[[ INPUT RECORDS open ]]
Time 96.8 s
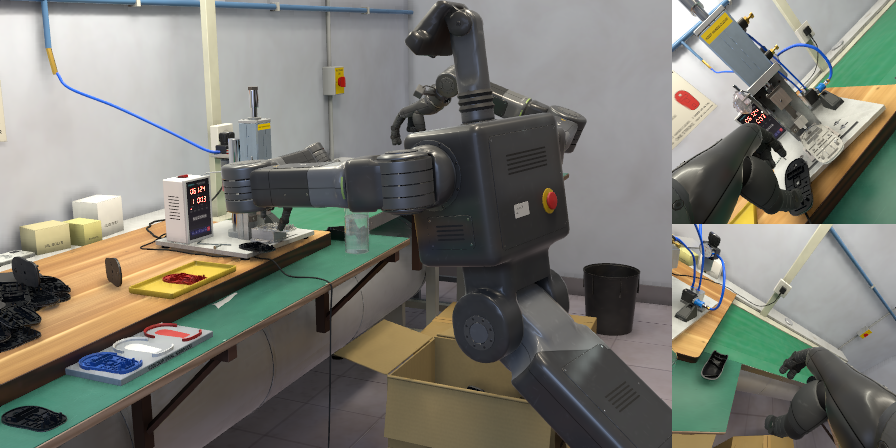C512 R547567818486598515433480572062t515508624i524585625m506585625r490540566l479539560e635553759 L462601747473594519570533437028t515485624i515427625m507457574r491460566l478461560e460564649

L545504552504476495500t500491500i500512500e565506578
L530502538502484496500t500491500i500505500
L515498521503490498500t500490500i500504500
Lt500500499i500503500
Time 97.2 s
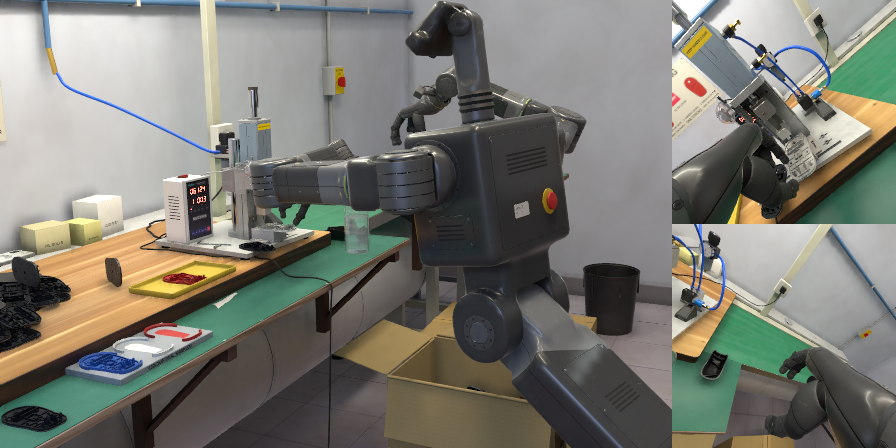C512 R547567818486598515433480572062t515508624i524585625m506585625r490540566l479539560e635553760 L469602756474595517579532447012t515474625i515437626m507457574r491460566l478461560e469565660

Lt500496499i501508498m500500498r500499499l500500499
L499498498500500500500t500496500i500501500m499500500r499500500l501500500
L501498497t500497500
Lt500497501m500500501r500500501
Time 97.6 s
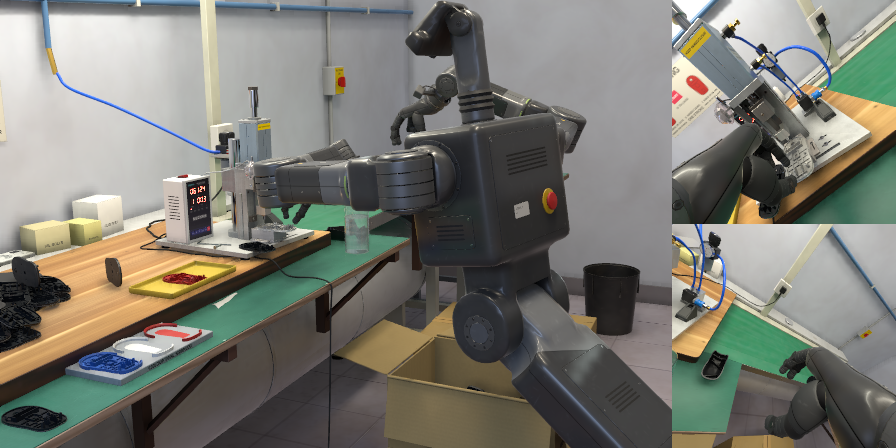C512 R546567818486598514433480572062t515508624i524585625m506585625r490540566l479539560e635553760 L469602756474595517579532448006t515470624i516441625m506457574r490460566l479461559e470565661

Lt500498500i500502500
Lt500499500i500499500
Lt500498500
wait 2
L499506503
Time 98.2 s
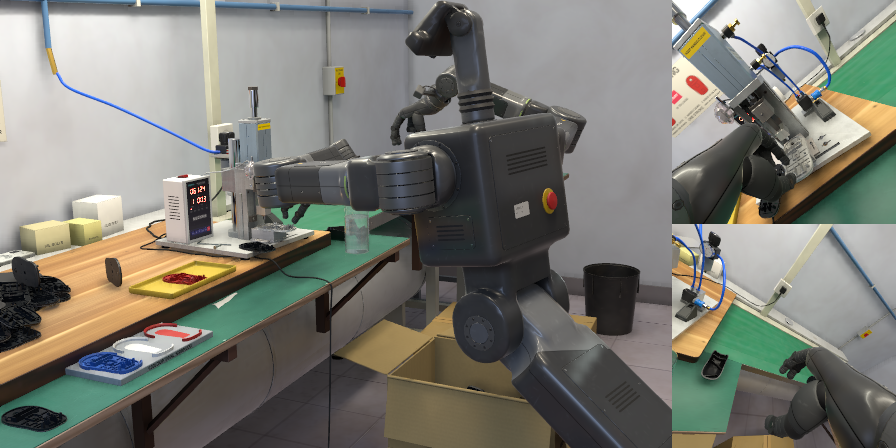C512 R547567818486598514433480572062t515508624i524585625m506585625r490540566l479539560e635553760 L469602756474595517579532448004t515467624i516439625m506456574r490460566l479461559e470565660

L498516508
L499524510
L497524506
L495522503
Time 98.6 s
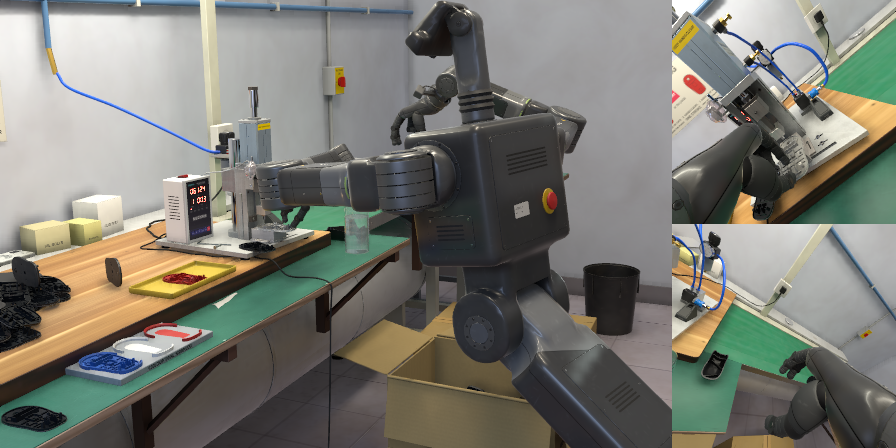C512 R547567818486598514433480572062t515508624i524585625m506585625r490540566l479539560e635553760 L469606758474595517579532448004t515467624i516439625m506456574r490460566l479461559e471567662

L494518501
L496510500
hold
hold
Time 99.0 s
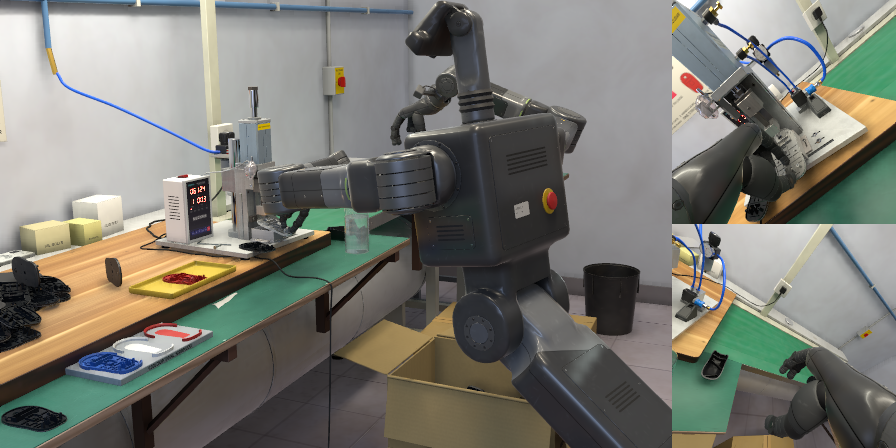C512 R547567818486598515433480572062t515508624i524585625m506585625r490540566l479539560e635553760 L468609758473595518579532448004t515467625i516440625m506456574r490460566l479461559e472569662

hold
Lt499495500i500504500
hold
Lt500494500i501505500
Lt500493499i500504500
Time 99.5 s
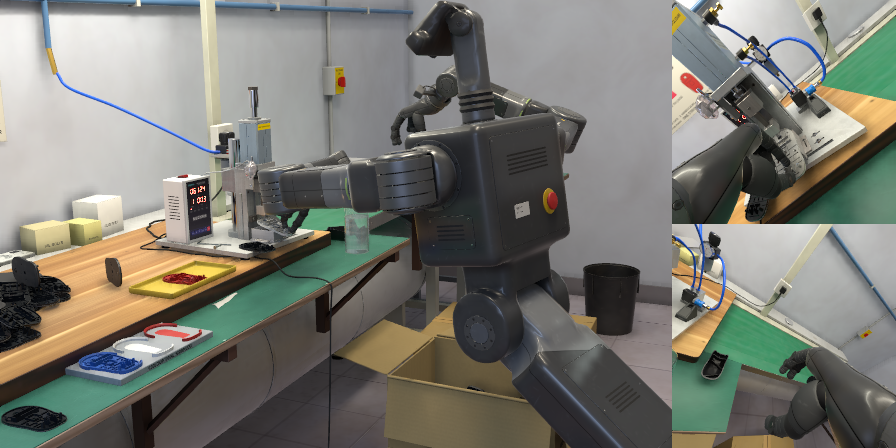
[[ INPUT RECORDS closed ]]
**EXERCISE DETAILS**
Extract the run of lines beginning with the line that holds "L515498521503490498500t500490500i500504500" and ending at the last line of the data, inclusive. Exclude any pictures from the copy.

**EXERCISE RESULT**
L515498521503490498500t500490500i500504500
Lt500500499i500503500
Time 97.2 s
C512 R547567818486598515433480572062t515508624i524585625m506585625r490540566l479539560e635553760 L469602756474595517579532447012t515474625i515437626m507457574r491460566l478461560e469565660

Lt500496499i501508498m500500498r500499499l500500499
L499498498500500500500t500496500i500501500m499500500r499500500l501500500
L501498497t500497500
Lt500497501m500500501r500500501
Time 97.6 s
C512 R546567818486598514433480572062t515508624i524585625m506585625r490540566l479539560e635553760 L469602756474595517579532448006t515470624i516441625m506457574r490460566l479461559e470565661

Lt500498500i500502500
Lt500499500i500499500
Lt500498500
wait 2
L499506503
Time 98.2 s
C512 R547567818486598514433480572062t515508624i524585625m506585625r490540566l479539560e635553760 L469602756474595517579532448004t515467624i516439625m506456574r490460566l479461559e470565660

L498516508
L499524510
L497524506
L495522503
Time 98.6 s
C512 R547567818486598514433480572062t515508624i524585625m506585625r490540566l479539560e635553760 L469606758474595517579532448004t515467624i516439625m506456574r490460566l479461559e471567662

L494518501
L496510500
hold
hold
Time 99.0 s
C512 R547567818486598515433480572062t515508624i524585625m506585625r490540566l479539560e635553760 L468609758473595518579532448004t515467625i516440625m506456574r490460566l479461559e472569662

hold
Lt499495500i500504500
hold
Lt500494500i501505500
Lt500493499i500504500
Time 99.5 s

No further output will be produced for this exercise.